Bei all diesen Aktivitäten pflegen wir aber auch alte Kontakte und bewährte Freundschaften, z. B. mit Herrn Klaus Rose, dem Ehrenvorsitzenden der DTSG und ehemaligen Bundestagabgeordneten, der den Kunstpreises zur deutsch-tschechischen Verständigung und die Ehrenbürgerschaft der Stadt Vilshofen erhalten hat.

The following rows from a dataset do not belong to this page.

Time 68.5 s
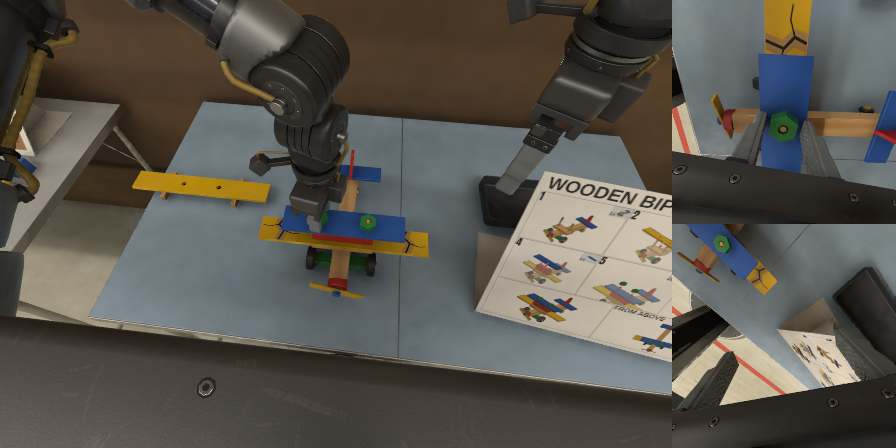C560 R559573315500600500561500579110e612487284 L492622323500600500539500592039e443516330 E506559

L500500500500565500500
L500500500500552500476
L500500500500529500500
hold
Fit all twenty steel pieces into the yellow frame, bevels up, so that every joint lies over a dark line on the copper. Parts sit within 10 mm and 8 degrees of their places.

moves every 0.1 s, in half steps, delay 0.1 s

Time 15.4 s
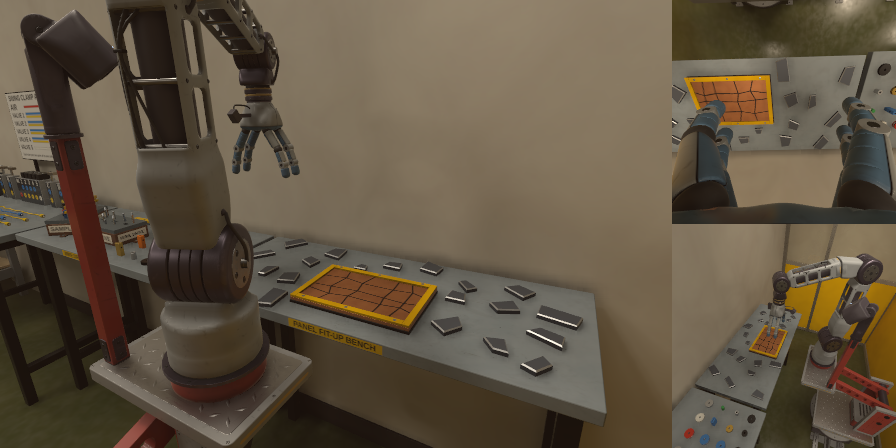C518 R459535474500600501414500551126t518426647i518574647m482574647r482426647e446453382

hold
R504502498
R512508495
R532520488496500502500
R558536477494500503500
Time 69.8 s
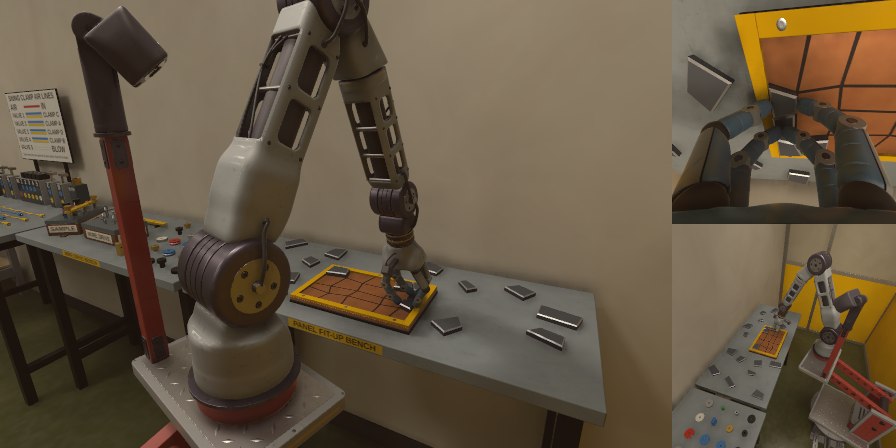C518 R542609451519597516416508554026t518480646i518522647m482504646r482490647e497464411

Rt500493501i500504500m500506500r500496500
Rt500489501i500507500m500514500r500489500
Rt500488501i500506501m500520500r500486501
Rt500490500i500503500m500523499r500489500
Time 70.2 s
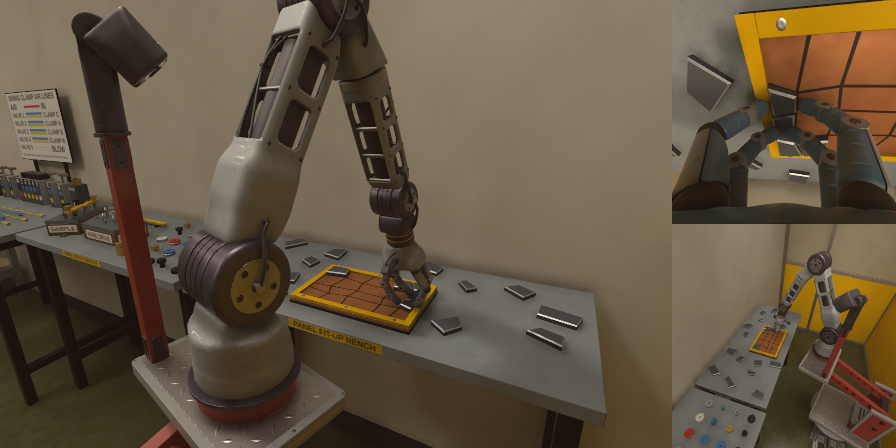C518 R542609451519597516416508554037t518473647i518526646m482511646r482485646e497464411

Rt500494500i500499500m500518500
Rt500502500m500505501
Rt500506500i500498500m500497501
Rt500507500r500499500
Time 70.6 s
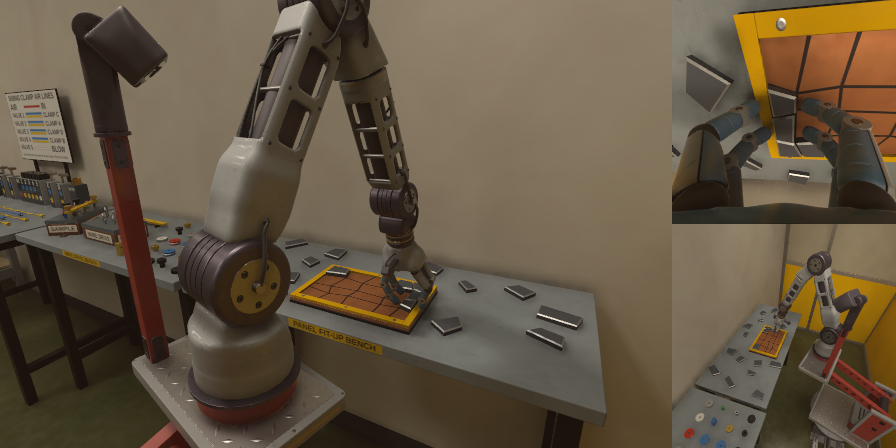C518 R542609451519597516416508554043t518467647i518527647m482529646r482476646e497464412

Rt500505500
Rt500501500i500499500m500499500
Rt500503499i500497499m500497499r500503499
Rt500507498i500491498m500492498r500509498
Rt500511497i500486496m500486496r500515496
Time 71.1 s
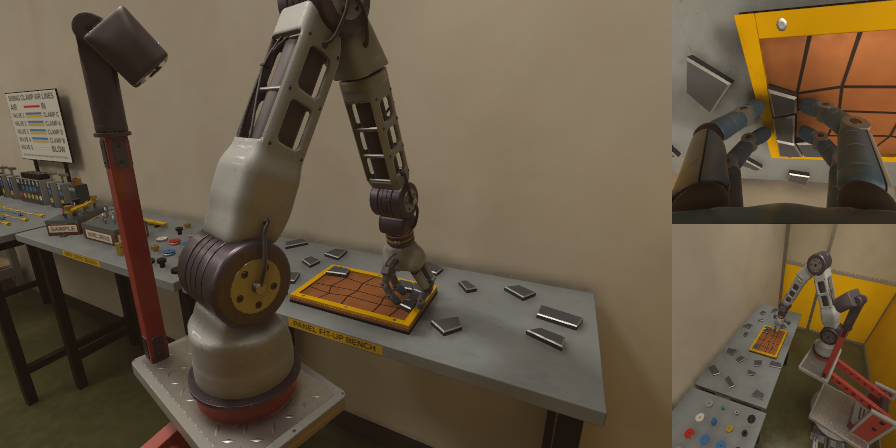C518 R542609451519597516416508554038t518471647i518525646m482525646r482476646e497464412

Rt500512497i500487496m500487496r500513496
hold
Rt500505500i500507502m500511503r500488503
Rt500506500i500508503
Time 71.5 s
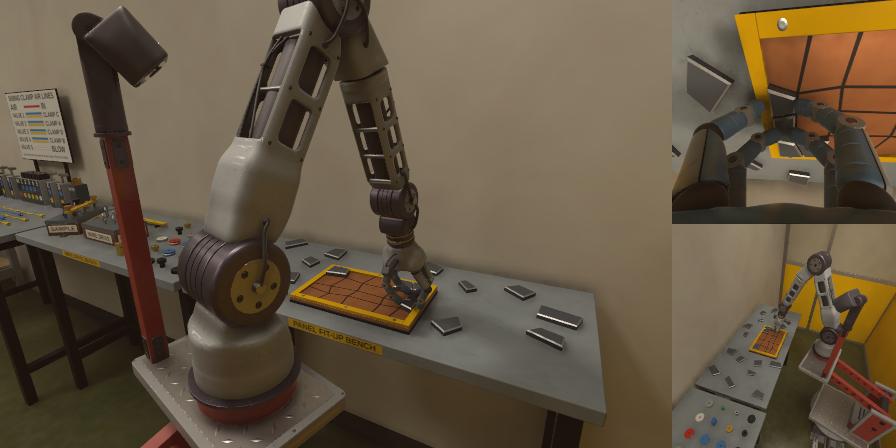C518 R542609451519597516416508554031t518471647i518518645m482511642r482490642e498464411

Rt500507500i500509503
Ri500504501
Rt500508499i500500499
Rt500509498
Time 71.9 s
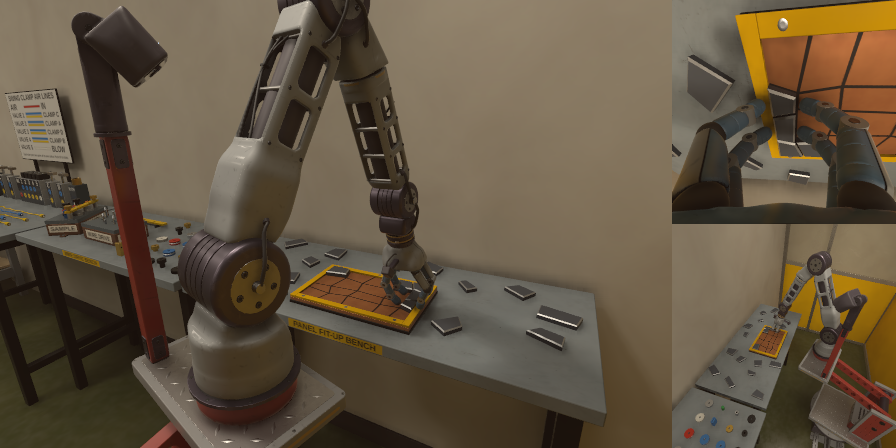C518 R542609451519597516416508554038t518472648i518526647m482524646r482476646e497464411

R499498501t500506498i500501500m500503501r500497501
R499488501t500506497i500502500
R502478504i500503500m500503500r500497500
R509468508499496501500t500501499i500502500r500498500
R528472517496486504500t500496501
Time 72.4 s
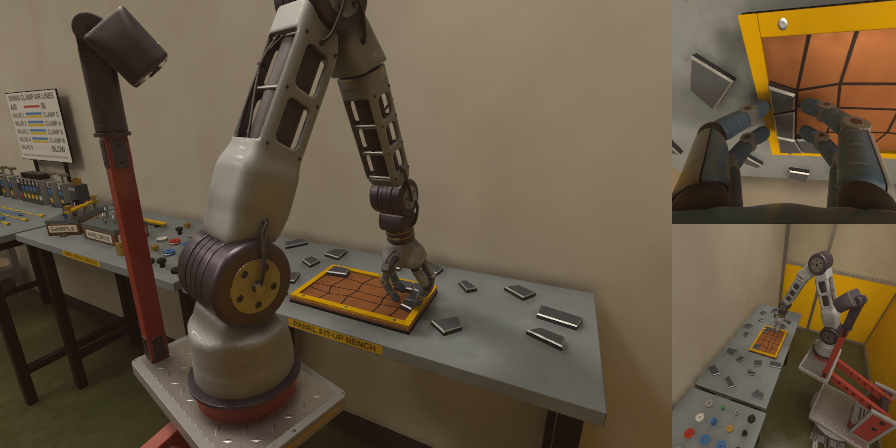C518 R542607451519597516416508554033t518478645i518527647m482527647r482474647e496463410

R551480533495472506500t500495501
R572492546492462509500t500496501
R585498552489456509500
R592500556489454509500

Das langjährige Mitglied des Rates der Union und ihr Kassenwart Herr Jan Hon bekommt die Wenzel-Jaksch-Medaille der Seliger-Gemeinde verliehen und lassen Sie mich bei dieser Gelegenheit anmerken, dass die Union ohne Menschen wie Herrn Hon, Herrn Vlach und Herrn Erhart nicht die Institution von internationaler Bedeutung wäre, die sie ist, und ich möchte ihnen an dieser Stelle für alles danken, ebenso Herrn Jindřich Mallota und den Mitarbeitern der Hanns-Seidel-Stiftung für die vorbildliche Zusammenarbeit. Ein Höhepunkt der Aktivitäten der Union ist auch in diesem Jahr wieder die Partnerschaft bei der Übergabe des erwähnten Kunstpreises zur deutsch-tschechische Verständigung, die Preisverleihung erfolgt bereits am 1. November in Ústí nad Labem.

Bisher waren die Aktivitäten der Union vor allem auf Bayern und ggf. Österreich orientiert. Diese Beziehungen wollen wir natürlich auch weiter ausbauen und vertiefen. Im Zusammenhang mit der Eröffnung des neuen Museums in Aussig und den Aktivitäten von Collegium Bohemicum möchten wir uns aber in Zukunft auch der Vertiefung der Kontakte und der Durchführung von Projekten in der Grenzregion des Freistaats Sachsen widmen. Dazu soll u. a. – als Kontaktstelle – das neu eröffnete Tschechische Büro in Dresden beitragen.

Bei den heutigen Begegnungen werden wir uns dem Thema Entwicklung der Europaregion Donau-Moldau widmen. Begegnungen wie diese helfen einerseits die Standpunkte in der jeweiligen Frage zu klären, sie geben andererseits aber auch Raum für neue Ideen und Impulse. Ich freue mich daher, dass ich heute hier sein kann, und wünsche uns allen eine gute Stimmung für unsere Gespräche.